Recapitulando: Set. 2015

A primeira metade de Setembro foi inteiramente consumida pelo #capitoweekend (que na verdade foi #capitoweek x 2), ou seja, o(s) lançamento(s) na Bienal do Livro do livro da Capitolina! Sim! Nosso livro! Lindo e maravilhoso! (Por sinal, galera de São Paulo: lançaremos o livro por aí sábado, dia 17!) Passei os dois fins de semana de Bienal no perrengue do Riocentro, acompanhada das Capitolinas queridas, e o tempo entre eles trabalhando e aproveitando a companhia da Clara. No primeiro fim de semana, eu, Clara e Lorena participamos de um game show da Cia. das Letras, do qual saímos com uma enorme vitória moral (objetivamente, perdemos, mas nossa plateia aplaudiu quando nossos oponentes disseram que eram da Grifinória, então desde o começo estávamos fadadas ao fracasso), e as Capitolinas fizeram um corredor polonês do amor para autografar os livros de nossas leitoras incríveis por mais de 2h. No segundo fim de semana, rolou a segunda edição do corredor polonês, e eu bati um papo com uma galera legal numa mesa do Submarino. Ou seja: primeira metade de Setembro passou voando, com muita intensidade.

Cenas da Bienal.

Cenas da Bienal.

A segunda metade, portanto, foi passada com muitas tentativas de catch-up em trabalho, com muitas entrevistas por telefone (cheguei a dar uma entrevista ainda deitada na minha cama de olhos fechados de tão exausta), com um texto pra cada um dos meus cantos da internet – sobre mídia independente pra Pólen, sobre conquista x fracasso pra Capitolina e sobre como falamos sobre términos pro Modefica –, e com o fim do meu beginner’s calendar do Blogilates (sim, eu me enrolei, parei, voltei, mas acabei!).

Cenas da Bienal, parte 2.

Cenas da Bienal, parte 2.

O mês acabou com chave de ouro: eu e Taís fomos falar para uma turma de terceiro ano no CAp UFRJ, o colégio em que eu fiz o ensino médio. Foi, no mínimo, emocionante. É uma sensação inacreditável estar de volta no colégio seis anos depois, falando para uma turma de adolescentes que estavam interessados no que a gente tinha a dizer e que tinham muito a acrescentar. Vou fechar outubro do mesmo jeito, e não podia estar mais feliz.

Considerando a intensidade do mês, não surpreende que eu não tenha visto filme nenhum, e que minha listinha de links de setembro seja bem curta para os meus padrões, né? Tentarei compensar em outubro!

Decorações da sala e dos lockers no colégio & a turma maravilhosa com a qual conversamos.

Decorações da sala e dos lockers no colégio & a turma maravilhosa com a qual conversamos.

LIVROS

Saint Anything, Sarah Dessen
Ganhei a edição brasileira, Os bons segredos, da nossa editora linda, a Seguinte, e foi a leitura que me ajudou a relaxar no meio do caos da Bienal. A história é bem fofa, com coisas tristes mas sem muito melodrama, sem muito sofrimento, e é realmente uma delícia de ler.

All Fall Down, Ally Carter
Mais um presente (essa vida de ganhar livro de editora é maravilhosa), dessa vez da Guarda-Chuva, que publicou a edição brasileira Em Queda Livre, e wow que livro tenso! É bem divertido, especialmente pra quem gosta de dramas políticos internacionais e personagens femininas fortes e maneiras, e estou ansiosa pra sair o próximo da série!

Booky Wook 2: this time it’s personal, Russell Brand
Momento de confissão: eu sou muito fã do Russell Brand.

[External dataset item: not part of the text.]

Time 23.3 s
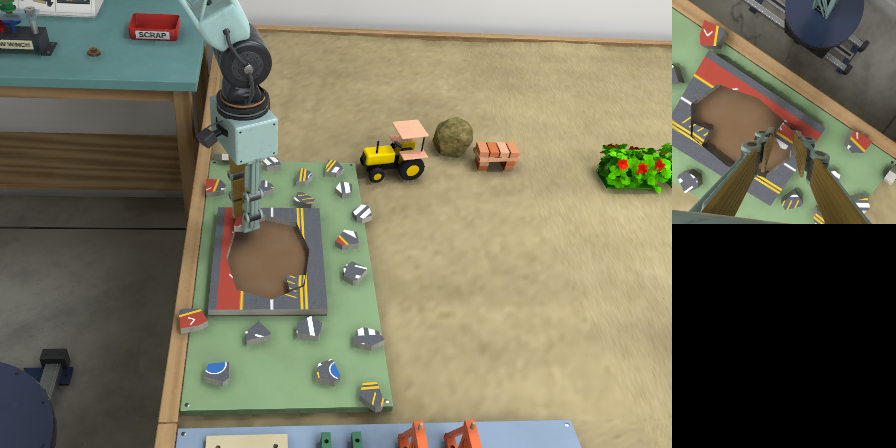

Sim, sério. Ele fala coisas que eu objetivamente acho horríveis, mas aí ele fala umas coisas com as quais eu concordo, e eu me identifico com ele de uns jeitos meio ridículos (principalmente porque ele fala demais e muito rápido e inteiramente sem filtro e às vezes eu acho que se eu fosse muito rica e famosa eu e ele teríamos muito em comum), e eu acho ele uma figura fascinante, e, gente, ele é TÃO ENGRAÇADO nos episódios em que participa do Big Fat Quiz of the Year! Então, sou tão fã que li a segunda autobiografia dele. Não só li, como adorei.

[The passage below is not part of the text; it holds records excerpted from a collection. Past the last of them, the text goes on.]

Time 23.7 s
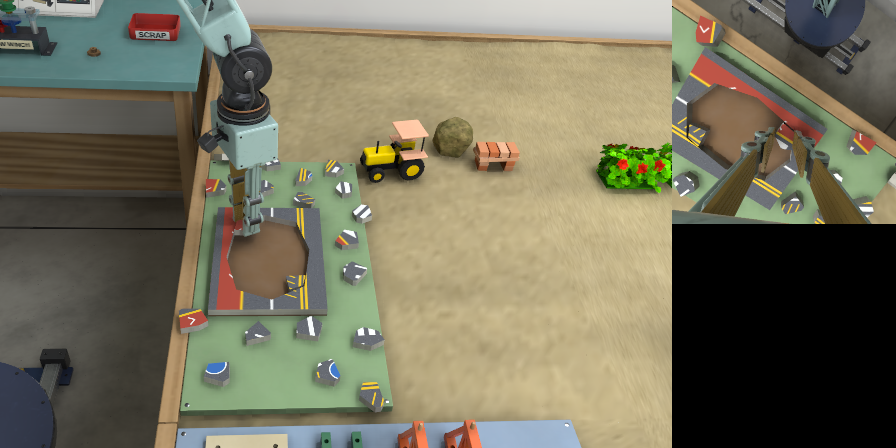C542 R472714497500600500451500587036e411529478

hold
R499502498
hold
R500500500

Rivers of London, Ben Aaronovitch
O gameshow da Cia. das Letras me fez entrar num buraco negro do Youtube revendo um monte de episódios de Never Mind the Buzzcocks, Big Fat Quiz of the Year e QI. Somando isso ao livro do Russell Brand, eu fiquei com vontade de ler coisas sobre Londres, para manter a onda britânica por um tempo. Foi assim que fui parar em Rivers of London, um livro policial de fantasia urbana passado em Londres – na verdade, mais que isso, um livro em que Londres é fundamental à história, uma cidade composta por magia e por deuses, de forma que me remete um pouco a Neverwhere. Não é uma das melhores coisas que já li (e, para fantasia urbana passada em Londres, recomendo primeiro Neverwhere e depois A madness of angels), mas supriu bem meu desejo literário.

Diversões de setembro: um casamento e um fliperama.

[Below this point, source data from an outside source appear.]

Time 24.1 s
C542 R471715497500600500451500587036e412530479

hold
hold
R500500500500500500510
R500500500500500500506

Diversões de setembro: um casamento e um fliperama.

LINKS: LONGREADS
A linguist explains the grammar of shipping (Gretchen McCulloch, The Toast, 30 set. 2015): sobre a escolha de portmanteaus para ships.
“The fannish culture that ship names are embedded in helps too. DiGirolamo points out that another way blends get created is for advertising campaigns, where they may become popular through sheer paid-for exposure even if they aren’t that great linguistically (see phablet). The fandom process is decentralized and democratic: a ship name lives or dies on its own merits. And while ad execs and literary punsters have a lot of flexibility in terms of whether they choose to use a blend or not, show creators don’t name their characters based on which combinations will make shippable blends, so ship names are also a unique opportunity to see how people cope with words that are seriously difficult to combine.”

Em defesa de quem fica conectado 24h/dia (Gabriela Martins, Andam Falando, 28 set. 2015): sobre amar a internet.
“É o seguinte: existe uma moda nova entre bloggers que eu adoro e admiro para se desconectar. E eu acho que todos têm que fazer o que acharem justo fazer com suas vidas, e caso se desconectar dê o impulso que a pessoa precise, então, by all means. Mas essa reputação ruim da tecnologia me deixa desconfortável, principalmente quando é jogada na cara dos adolescentes como se ter nascido dentro de um mundo tecnológico seja culpa deles. A minha geração, nascida no começo dos anos noventa, assistiu a transição de celulares comuns para smart phones com Internet. Minha geração assistiu o adeus da Internet discada para dar espaço à Wi-Fi em tudo quanto é loja, shopping, até estação de trem. Nós estamos divididos em relação à tecnologia. Metade de nós é tão obcecado por ela quanto a geração que veio depois de nós, a outra metade carrega um martelo pra julgar a primeira metade, porque nós somos escravos de telas, com os olhos sempre grudados nelas. Eu faço parte da primeira metade.”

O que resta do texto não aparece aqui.